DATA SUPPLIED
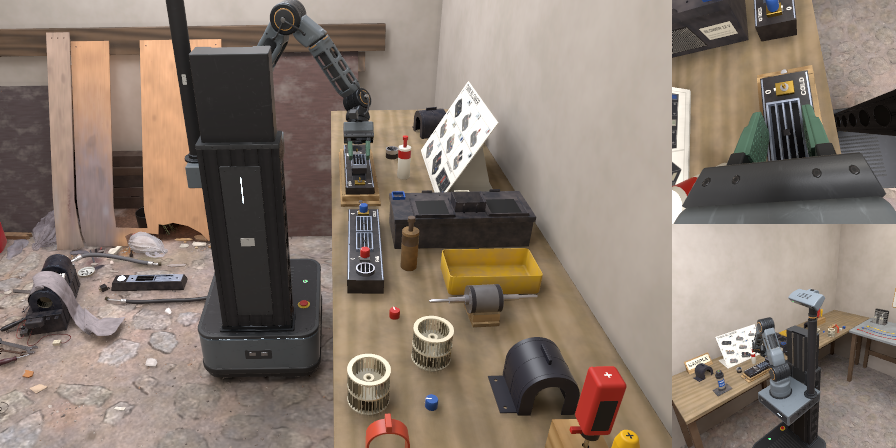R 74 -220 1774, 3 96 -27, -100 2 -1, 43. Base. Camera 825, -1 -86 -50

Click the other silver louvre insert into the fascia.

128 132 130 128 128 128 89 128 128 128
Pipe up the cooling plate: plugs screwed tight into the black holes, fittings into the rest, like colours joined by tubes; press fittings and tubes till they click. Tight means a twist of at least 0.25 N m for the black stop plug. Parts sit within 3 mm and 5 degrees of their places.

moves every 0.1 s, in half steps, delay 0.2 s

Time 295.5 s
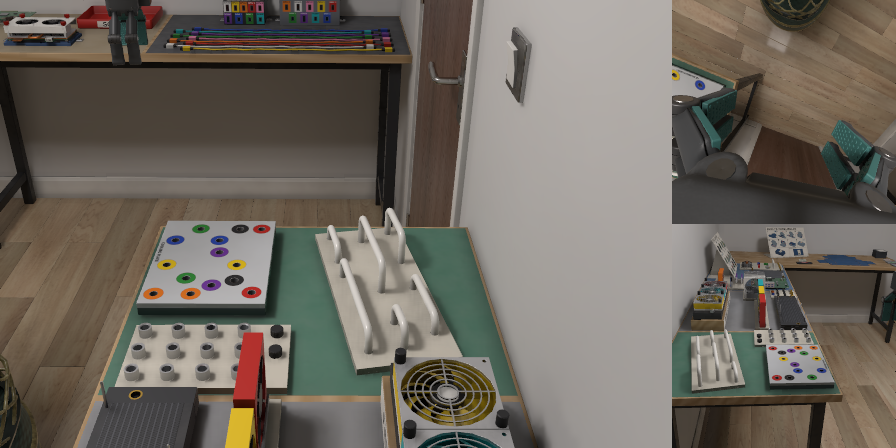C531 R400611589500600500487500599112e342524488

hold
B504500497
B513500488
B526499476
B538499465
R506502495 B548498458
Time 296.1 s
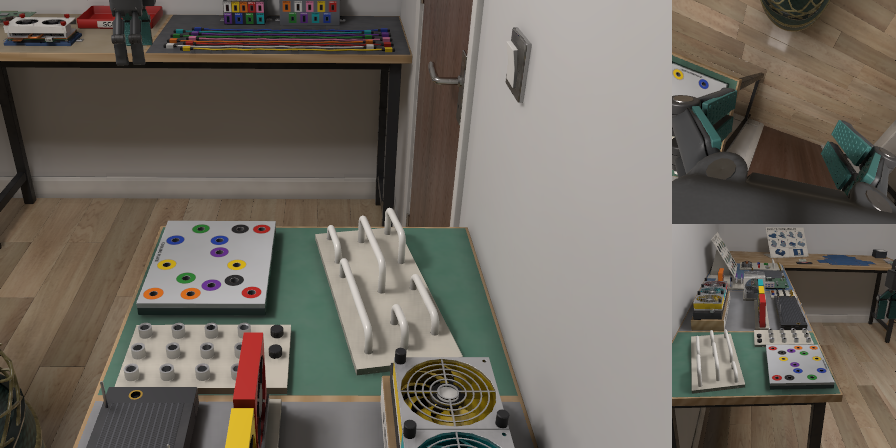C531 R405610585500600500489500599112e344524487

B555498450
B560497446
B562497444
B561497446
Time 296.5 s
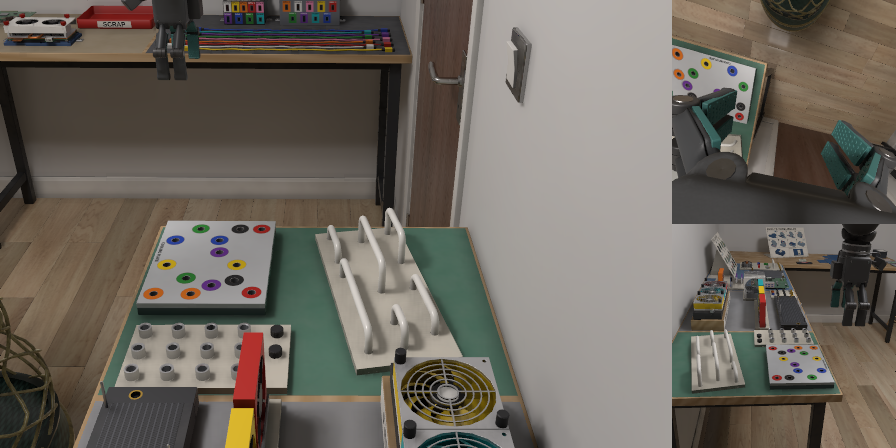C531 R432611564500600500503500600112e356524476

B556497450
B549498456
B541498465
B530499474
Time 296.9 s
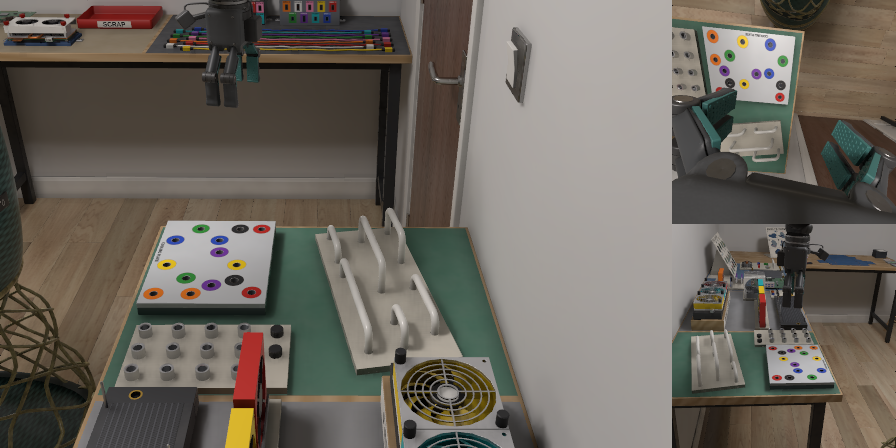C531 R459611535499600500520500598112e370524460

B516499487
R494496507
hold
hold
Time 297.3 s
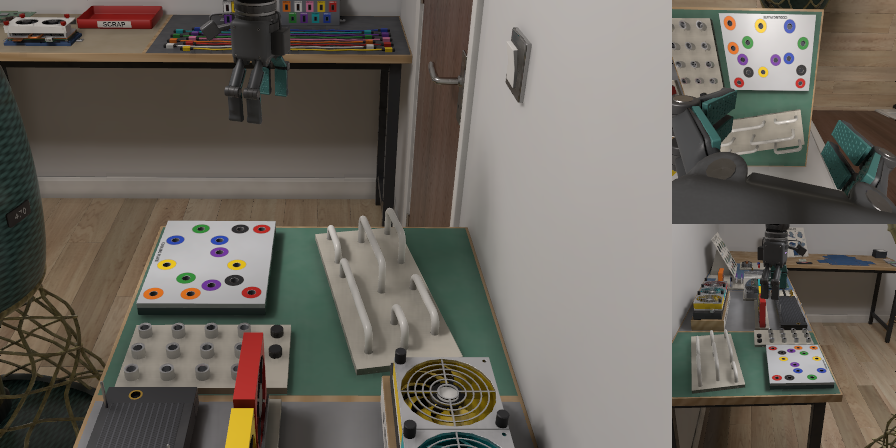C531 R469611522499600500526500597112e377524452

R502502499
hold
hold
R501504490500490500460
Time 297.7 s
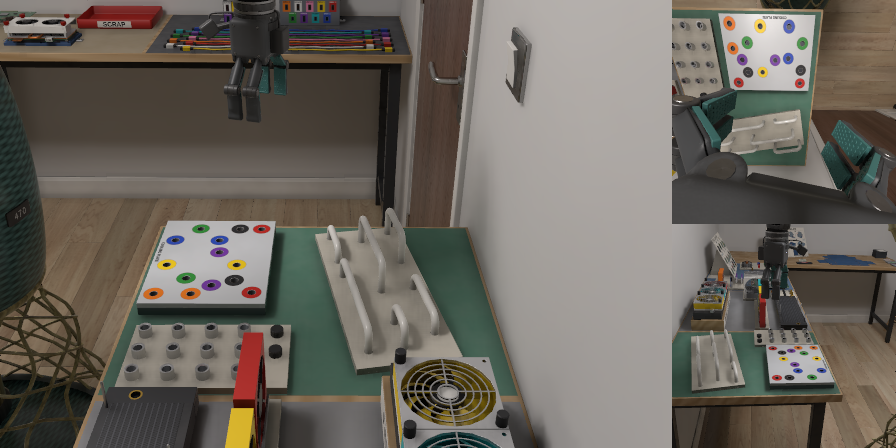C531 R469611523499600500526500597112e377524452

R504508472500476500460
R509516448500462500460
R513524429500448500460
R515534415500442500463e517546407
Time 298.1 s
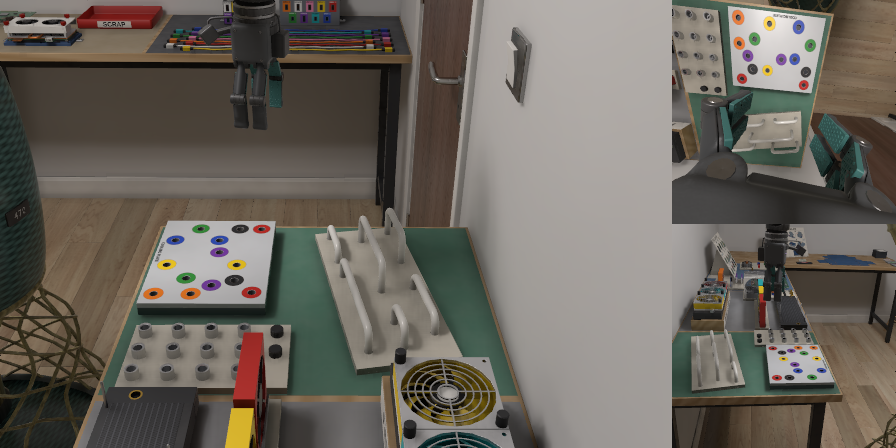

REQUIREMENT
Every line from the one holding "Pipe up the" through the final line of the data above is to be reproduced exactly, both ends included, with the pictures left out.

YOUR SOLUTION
Pipe up the cooling plate: plugs screwed tight into the black holes, fittings into the rest, like colours joined by tubes; press fittings and tubes till they click. Tight means a twist of at least 0.25 N m for the black stop plug. Parts sit within 3 mm and 5 degrees of their places.

moves every 0.1 s, in half steps, delay 0.2 s

Time 295.5 s
C531 R400611589500600500487500599112e342524488

hold
B504500497
B513500488
B526499476
B538499465
R506502495 B548498458
Time 296.1 s
C531 R405610585500600500489500599112e344524487

B555498450
B560497446
B562497444
B561497446
Time 296.5 s
C531 R432611564500600500503500600112e356524476

B556497450
B549498456
B541498465
B530499474
Time 296.9 s
C531 R459611535499600500520500598112e370524460

B516499487
R494496507
hold
hold
Time 297.3 s
C531 R469611522499600500526500597112e377524452

R502502499
hold
hold
R501504490500490500460
Time 297.7 s
C531 R469611523499600500526500597112e377524452

R504508472500476500460
R509516448500462500460
R513524429500448500460
R515534415500442500463e517546407
Time 298.1 s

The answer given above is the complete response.